When slicing a capsicum
You can pause
Admire the geometry,
The architecture that houses the seeds

The seeds
Which you will eventually scrape off as indigestible, and
Eat the juicy and flavored ovarian walls
That the plant has offered to you

As fruit
In exchange for aid in
Propagation of its progeny.

I save the stalk
For the cow whose
Milk I buy.



Rinku Dutta lives in a stone hut at the foothills of the Dhauladhar Range of the Lesser Himalayas in India. She has been a scientist and educator, occasionally writing about her experiences. ‘Exploring the Roots of Harmony: India and Pakistan Conflict Transformation’ is a monograph of a selection of her essays that is the outcome of a Scholar of Peace Media Fellowship that she received from WISCOMP (Women in Security Conflict Management and Peace, Foundation for Universal Responsibility of his Holiness the Dalai Lama, India). She won the Scientific Indian Science Fiction Short Story Contest (2008) for her story Aski’s Choice.

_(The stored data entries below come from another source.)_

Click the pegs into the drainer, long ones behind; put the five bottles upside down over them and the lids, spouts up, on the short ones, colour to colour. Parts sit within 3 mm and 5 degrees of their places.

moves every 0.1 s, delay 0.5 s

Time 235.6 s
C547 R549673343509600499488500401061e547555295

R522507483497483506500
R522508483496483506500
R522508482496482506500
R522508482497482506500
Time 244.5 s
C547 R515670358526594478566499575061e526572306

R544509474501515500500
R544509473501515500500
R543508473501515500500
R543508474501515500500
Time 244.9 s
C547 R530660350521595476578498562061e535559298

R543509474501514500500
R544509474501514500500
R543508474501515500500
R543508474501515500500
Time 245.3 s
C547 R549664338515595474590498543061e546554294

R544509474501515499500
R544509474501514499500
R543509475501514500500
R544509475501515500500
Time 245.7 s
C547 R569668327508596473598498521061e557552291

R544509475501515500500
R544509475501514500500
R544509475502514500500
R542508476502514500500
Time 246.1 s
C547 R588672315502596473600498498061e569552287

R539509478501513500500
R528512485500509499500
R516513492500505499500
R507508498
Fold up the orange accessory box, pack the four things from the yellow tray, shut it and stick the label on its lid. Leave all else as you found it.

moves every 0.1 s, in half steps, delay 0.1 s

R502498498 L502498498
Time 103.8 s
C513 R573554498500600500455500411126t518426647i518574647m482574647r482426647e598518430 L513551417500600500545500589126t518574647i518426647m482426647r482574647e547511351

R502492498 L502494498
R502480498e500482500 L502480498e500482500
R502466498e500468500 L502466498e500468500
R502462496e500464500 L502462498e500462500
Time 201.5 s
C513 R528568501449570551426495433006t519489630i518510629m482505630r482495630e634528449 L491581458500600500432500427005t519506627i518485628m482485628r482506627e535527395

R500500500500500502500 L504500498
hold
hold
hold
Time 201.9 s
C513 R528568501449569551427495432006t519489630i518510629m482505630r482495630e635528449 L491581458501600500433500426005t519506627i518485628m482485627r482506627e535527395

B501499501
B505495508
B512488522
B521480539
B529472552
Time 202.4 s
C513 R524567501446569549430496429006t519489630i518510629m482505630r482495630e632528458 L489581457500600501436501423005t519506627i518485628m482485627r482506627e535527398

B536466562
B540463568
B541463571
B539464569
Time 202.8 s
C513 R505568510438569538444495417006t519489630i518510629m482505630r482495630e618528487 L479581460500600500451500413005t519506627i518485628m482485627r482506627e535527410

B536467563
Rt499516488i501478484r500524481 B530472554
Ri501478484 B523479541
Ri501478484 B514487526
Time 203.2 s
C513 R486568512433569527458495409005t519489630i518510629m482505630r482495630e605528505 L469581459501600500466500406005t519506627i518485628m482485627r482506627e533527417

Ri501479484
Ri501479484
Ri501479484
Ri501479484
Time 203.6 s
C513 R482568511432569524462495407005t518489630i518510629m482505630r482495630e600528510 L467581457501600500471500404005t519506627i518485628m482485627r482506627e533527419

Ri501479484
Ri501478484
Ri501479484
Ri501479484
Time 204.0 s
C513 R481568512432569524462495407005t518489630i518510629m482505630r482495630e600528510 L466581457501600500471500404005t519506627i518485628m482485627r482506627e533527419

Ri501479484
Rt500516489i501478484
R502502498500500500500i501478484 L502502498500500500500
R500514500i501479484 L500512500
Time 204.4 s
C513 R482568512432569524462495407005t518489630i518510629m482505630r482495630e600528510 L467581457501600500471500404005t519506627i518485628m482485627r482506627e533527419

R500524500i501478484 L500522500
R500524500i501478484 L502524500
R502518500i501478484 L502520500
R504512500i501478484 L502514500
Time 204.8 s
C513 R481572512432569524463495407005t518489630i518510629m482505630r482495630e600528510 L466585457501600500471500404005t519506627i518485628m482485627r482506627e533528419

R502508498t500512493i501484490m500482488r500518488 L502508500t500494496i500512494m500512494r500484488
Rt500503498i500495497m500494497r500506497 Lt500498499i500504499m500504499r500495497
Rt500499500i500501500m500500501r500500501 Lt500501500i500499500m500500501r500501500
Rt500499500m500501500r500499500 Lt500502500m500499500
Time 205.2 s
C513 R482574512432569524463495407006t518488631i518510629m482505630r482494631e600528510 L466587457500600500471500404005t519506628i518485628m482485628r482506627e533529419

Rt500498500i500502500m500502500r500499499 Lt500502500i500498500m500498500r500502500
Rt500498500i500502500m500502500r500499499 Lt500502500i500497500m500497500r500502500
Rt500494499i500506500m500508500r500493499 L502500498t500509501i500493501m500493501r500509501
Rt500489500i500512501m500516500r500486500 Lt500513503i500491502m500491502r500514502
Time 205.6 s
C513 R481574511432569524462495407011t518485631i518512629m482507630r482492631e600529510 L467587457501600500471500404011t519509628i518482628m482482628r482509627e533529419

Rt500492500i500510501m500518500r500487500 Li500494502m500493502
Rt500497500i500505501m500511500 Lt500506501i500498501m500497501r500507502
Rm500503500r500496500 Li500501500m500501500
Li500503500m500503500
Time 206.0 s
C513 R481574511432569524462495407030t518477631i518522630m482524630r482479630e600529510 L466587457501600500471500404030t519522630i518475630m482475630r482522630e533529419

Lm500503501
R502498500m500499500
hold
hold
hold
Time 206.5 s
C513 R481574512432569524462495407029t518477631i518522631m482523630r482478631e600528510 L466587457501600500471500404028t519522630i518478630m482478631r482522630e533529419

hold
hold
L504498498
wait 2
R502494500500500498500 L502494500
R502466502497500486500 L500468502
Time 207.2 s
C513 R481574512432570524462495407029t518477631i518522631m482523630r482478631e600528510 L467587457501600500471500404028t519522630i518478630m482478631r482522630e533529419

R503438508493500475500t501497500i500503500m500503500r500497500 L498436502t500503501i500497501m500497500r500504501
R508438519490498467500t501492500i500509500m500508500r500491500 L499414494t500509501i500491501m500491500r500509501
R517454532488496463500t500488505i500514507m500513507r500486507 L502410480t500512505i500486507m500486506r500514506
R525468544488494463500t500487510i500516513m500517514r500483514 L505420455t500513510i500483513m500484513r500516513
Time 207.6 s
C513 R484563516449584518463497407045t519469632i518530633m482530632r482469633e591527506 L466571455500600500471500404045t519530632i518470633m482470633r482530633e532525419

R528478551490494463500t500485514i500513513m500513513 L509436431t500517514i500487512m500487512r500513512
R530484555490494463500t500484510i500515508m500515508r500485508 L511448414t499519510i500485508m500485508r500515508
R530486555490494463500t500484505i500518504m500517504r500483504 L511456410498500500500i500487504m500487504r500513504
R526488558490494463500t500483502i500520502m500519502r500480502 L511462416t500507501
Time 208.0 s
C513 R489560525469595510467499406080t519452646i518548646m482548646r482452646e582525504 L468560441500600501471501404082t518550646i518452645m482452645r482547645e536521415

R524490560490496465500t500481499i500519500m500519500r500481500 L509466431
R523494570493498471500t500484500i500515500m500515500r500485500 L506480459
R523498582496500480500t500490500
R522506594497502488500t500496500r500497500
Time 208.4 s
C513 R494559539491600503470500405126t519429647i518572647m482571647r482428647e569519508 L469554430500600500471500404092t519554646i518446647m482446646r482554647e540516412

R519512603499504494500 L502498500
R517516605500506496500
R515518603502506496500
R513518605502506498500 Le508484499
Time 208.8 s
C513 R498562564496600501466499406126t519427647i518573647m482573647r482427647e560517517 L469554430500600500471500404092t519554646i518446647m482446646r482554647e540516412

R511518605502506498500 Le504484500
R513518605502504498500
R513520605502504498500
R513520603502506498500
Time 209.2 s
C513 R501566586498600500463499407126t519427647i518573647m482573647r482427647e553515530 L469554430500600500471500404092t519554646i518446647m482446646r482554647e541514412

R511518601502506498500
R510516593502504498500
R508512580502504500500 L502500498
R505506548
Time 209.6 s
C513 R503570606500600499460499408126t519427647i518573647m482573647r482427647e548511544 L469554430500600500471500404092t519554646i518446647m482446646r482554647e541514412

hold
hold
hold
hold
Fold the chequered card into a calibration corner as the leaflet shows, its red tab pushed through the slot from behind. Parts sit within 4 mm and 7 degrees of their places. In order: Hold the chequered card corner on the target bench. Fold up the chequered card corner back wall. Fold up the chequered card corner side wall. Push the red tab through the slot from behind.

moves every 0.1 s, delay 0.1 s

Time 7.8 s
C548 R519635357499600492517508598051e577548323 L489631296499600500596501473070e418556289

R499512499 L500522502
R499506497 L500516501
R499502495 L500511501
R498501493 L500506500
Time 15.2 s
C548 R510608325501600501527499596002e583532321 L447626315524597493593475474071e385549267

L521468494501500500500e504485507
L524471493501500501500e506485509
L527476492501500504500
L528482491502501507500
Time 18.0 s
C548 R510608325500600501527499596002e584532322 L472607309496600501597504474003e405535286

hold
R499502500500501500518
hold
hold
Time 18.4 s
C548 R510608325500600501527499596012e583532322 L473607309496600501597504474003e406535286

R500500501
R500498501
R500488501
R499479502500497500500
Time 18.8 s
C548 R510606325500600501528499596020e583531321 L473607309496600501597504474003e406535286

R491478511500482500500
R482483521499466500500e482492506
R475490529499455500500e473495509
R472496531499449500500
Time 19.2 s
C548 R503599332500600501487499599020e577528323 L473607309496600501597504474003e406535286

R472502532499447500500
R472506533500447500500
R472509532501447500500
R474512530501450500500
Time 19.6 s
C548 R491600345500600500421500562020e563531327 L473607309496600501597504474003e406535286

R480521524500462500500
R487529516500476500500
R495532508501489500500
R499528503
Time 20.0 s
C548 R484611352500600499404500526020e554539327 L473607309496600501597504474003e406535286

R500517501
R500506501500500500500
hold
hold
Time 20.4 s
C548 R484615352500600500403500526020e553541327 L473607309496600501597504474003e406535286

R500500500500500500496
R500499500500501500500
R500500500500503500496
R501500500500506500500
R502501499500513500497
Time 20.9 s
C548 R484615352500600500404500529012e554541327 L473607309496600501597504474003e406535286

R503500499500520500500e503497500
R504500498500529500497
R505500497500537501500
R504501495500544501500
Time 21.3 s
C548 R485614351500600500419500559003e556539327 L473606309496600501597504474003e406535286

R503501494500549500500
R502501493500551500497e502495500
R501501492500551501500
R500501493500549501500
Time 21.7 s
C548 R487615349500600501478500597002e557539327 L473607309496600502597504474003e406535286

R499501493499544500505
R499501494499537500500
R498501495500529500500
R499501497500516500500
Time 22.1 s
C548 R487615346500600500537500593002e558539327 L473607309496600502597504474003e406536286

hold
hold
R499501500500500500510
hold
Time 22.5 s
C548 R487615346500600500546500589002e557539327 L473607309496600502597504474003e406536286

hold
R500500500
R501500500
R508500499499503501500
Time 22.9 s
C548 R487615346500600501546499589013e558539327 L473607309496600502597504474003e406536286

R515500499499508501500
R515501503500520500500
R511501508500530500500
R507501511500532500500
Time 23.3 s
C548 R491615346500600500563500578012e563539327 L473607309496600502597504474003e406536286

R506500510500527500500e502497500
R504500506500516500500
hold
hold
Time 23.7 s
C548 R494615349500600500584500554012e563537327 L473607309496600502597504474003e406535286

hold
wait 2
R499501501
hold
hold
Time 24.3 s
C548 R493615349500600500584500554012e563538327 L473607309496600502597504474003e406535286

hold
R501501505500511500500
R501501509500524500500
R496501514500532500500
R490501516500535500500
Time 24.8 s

Her poem ‘Monsoon Rain’ won 3rd Place in the SMS Poetry Contest, Kala Ghoda Arts Festival, Bombay (2006). Her recent poems were published in The Friday Times. Her works have been published in journals like Himal Southasian, DesiLit, Newsline, and Hindustan Times. Rinku Dutta holds a PhD degree in Molecular Biology and Biochemistry jointly from Rutgers University and The Robert Wood Johnson Medical School, New Jersey.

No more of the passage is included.